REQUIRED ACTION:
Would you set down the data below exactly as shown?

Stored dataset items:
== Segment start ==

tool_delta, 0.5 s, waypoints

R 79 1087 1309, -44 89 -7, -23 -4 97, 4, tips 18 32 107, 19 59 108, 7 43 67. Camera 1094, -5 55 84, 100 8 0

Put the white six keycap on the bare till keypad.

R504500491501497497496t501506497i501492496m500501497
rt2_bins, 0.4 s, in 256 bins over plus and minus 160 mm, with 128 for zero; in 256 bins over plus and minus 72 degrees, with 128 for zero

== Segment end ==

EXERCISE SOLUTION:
tool_delta, 0.5 s, waypoints

R 79 1087 1309, -44 89 -7, -23 -4 97, 4, tips 18 32 107, 19 59 108, 7 43 67. Camera 1094, -5 55 84, 100 8 0

Put the white six keycap on the bare till keypad.

R504500491501497497496t501506497i501492496m500501497
rt2_bins, 0.4 s, in 256 bins over plus and minus 160 mm, with 128 for zero; in 256 bins over plus and minus 72 degrees, with 128 for zero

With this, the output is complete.